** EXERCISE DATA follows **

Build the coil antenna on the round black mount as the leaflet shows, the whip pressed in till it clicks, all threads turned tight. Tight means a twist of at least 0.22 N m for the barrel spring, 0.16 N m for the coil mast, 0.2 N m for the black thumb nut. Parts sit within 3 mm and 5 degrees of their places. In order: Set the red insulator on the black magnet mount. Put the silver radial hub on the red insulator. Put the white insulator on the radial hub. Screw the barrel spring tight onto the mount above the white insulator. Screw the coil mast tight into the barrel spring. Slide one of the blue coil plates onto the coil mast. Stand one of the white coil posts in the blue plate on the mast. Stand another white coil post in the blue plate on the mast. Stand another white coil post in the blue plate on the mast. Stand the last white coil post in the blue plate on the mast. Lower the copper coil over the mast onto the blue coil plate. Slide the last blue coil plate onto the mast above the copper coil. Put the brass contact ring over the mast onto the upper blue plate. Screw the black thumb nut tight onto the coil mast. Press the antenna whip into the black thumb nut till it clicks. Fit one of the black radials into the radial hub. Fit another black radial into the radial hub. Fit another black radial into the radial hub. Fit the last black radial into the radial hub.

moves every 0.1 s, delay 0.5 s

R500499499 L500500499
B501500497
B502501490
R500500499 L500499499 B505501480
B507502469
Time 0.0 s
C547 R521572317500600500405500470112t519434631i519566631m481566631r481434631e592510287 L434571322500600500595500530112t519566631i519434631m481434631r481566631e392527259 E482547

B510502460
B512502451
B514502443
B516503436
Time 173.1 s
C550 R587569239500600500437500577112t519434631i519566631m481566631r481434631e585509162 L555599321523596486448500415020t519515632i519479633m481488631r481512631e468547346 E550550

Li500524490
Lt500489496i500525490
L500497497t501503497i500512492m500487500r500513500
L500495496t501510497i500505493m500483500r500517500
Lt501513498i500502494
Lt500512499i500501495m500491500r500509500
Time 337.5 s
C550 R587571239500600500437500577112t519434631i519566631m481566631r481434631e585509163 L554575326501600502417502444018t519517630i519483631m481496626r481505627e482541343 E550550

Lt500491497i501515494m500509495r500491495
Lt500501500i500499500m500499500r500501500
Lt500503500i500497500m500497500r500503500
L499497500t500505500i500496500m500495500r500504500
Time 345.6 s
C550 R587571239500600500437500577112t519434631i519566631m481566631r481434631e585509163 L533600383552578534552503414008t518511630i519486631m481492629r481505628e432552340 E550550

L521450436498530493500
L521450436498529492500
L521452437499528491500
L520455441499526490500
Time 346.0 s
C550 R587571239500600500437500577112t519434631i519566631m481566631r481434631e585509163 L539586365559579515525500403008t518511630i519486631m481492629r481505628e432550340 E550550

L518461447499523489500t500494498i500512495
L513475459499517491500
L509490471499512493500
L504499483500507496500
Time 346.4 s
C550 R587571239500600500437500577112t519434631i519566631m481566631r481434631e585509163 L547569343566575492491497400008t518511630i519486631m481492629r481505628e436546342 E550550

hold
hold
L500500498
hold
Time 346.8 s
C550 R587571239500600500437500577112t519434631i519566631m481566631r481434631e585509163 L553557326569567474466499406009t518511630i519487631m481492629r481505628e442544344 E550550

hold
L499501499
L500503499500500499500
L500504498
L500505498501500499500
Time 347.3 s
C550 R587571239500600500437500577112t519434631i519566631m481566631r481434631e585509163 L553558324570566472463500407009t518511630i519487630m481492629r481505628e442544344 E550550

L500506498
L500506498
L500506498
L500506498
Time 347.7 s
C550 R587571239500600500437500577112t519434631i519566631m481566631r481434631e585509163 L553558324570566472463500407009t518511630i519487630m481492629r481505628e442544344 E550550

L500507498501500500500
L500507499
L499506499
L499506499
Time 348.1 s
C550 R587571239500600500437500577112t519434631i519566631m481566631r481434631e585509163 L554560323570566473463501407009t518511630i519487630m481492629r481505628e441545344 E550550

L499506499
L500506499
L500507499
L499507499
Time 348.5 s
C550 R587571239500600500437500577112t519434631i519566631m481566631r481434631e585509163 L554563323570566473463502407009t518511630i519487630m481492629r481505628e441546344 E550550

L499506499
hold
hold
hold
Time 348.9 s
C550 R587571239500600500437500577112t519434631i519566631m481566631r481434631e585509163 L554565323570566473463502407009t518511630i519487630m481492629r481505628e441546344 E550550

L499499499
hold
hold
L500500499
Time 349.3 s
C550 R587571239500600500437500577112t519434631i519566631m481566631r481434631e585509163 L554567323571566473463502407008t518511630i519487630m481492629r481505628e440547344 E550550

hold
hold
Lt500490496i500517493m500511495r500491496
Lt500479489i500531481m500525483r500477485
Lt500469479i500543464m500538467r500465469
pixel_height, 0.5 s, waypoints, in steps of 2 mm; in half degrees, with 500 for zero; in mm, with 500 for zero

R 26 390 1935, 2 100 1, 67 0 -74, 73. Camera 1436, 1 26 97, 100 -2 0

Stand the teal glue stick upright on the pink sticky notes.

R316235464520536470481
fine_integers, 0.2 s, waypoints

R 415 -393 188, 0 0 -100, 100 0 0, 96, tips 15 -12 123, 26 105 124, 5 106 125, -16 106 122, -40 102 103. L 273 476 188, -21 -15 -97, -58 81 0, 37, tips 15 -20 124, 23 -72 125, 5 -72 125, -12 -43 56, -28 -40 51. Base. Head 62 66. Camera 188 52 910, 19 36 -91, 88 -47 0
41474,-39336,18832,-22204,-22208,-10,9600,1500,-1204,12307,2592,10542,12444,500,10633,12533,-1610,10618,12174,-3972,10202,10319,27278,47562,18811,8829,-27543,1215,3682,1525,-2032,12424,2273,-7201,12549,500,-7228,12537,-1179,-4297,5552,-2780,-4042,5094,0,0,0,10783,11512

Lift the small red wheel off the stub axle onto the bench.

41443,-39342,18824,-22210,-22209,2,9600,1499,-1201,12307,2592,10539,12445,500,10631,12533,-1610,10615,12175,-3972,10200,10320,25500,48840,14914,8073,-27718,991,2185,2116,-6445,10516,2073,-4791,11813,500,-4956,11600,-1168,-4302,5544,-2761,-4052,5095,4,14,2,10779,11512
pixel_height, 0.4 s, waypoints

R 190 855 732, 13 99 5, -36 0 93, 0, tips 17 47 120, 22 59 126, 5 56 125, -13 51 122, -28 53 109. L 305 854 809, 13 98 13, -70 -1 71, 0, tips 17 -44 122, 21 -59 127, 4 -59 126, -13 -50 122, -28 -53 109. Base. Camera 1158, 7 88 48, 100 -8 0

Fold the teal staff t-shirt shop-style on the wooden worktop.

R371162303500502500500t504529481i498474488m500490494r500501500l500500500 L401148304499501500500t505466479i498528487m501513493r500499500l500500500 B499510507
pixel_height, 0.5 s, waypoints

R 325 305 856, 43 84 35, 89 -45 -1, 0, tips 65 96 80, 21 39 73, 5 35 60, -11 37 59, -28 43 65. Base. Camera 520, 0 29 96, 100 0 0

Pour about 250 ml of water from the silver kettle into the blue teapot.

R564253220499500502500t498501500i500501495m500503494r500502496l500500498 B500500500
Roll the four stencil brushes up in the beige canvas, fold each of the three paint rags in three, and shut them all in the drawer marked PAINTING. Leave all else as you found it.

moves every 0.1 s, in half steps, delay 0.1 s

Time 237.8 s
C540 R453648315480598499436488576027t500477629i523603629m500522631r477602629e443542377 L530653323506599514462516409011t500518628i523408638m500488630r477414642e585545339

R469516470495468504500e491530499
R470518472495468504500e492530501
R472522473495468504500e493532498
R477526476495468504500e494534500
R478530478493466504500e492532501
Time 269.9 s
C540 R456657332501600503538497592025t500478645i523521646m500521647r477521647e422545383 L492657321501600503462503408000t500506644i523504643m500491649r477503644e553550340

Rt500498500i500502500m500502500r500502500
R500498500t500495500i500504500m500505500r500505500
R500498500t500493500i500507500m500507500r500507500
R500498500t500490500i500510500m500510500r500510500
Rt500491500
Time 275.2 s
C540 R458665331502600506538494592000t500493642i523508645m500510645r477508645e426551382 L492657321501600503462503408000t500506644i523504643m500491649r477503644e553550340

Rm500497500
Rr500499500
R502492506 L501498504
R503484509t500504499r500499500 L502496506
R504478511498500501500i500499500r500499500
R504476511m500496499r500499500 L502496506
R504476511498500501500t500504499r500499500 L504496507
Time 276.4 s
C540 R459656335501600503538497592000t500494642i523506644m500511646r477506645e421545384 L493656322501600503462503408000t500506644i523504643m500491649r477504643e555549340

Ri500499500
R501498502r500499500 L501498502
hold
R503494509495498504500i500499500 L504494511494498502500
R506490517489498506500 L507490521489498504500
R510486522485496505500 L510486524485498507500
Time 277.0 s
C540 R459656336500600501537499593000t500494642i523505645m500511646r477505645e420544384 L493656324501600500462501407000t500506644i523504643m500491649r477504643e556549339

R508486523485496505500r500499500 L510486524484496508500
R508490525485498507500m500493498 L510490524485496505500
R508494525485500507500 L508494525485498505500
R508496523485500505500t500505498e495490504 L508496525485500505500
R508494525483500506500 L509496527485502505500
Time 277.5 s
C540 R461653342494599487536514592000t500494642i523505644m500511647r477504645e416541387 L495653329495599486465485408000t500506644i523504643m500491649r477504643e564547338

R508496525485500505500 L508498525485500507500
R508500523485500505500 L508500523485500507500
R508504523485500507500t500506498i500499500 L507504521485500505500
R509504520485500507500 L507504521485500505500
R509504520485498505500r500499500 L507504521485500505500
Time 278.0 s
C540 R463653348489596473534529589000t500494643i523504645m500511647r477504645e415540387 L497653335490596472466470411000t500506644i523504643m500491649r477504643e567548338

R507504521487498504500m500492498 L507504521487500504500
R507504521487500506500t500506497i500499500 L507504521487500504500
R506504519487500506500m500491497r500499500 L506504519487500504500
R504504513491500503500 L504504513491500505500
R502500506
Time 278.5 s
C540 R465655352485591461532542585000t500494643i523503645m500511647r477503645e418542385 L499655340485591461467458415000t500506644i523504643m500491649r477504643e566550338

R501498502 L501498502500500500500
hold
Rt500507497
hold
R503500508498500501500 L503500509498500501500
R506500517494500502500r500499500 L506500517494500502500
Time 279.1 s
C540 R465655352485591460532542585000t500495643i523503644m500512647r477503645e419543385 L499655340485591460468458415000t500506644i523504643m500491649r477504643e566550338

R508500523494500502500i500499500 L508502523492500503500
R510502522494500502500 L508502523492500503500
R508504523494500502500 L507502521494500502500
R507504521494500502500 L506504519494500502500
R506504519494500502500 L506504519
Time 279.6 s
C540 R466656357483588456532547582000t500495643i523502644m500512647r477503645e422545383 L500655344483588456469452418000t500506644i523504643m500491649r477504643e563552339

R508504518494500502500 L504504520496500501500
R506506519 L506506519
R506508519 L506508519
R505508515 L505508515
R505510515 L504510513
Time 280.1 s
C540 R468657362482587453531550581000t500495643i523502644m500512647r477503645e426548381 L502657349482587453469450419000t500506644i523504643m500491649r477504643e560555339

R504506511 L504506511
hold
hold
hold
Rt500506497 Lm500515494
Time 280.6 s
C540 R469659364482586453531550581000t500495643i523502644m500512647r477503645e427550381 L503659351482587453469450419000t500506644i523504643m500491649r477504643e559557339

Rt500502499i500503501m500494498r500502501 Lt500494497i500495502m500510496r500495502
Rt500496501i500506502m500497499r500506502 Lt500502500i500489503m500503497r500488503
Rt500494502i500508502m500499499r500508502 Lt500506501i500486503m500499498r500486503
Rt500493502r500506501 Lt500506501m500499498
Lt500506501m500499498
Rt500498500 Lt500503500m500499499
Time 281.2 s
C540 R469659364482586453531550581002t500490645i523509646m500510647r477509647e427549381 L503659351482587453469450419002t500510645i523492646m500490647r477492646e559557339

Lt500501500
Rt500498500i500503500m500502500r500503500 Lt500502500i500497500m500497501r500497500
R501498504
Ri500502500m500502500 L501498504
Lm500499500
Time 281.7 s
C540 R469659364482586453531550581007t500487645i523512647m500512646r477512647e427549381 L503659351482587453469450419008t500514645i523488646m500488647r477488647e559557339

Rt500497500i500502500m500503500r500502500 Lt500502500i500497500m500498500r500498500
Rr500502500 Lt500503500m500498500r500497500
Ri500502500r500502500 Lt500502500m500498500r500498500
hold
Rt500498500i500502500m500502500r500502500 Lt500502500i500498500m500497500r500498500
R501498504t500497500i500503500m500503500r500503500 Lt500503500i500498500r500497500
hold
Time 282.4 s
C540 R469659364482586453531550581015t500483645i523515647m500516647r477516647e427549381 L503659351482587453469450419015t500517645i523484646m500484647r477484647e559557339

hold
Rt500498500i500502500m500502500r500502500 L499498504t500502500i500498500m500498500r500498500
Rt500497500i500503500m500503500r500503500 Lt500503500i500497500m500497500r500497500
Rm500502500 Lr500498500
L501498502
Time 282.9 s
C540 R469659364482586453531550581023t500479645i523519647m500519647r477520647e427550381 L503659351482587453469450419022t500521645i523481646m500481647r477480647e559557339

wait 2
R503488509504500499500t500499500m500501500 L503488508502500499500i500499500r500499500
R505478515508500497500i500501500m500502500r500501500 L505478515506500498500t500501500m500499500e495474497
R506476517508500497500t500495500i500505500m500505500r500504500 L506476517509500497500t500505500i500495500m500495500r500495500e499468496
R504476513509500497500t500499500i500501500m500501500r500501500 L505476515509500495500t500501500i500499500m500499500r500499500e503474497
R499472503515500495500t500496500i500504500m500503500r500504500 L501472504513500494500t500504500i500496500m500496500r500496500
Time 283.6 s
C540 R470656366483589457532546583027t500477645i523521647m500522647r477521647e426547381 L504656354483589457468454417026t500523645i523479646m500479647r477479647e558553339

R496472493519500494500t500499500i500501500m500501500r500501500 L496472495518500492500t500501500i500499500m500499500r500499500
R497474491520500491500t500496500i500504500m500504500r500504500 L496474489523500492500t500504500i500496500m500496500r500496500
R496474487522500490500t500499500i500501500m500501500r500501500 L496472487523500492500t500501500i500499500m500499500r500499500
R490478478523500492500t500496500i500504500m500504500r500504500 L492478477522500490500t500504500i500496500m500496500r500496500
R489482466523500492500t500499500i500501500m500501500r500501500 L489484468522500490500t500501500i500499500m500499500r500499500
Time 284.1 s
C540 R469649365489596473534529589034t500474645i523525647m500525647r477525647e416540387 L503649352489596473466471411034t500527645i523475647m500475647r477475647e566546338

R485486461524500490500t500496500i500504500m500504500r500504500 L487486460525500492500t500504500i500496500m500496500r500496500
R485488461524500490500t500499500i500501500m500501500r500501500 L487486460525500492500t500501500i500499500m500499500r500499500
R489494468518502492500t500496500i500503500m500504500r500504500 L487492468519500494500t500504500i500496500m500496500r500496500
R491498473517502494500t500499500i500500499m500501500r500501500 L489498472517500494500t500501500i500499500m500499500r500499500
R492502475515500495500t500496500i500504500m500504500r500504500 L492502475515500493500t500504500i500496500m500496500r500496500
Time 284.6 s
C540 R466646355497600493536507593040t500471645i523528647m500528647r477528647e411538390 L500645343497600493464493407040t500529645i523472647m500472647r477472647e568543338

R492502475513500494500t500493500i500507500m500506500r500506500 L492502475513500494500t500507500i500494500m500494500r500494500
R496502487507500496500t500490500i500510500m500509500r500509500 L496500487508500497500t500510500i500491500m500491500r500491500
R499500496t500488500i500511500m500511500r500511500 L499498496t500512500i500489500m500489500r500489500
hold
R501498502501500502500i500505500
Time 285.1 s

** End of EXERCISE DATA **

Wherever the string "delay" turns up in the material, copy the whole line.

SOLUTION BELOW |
moves every 0.1 s, delay 0.5 s
moves every 0.1 s, in half steps, delay 0.1 s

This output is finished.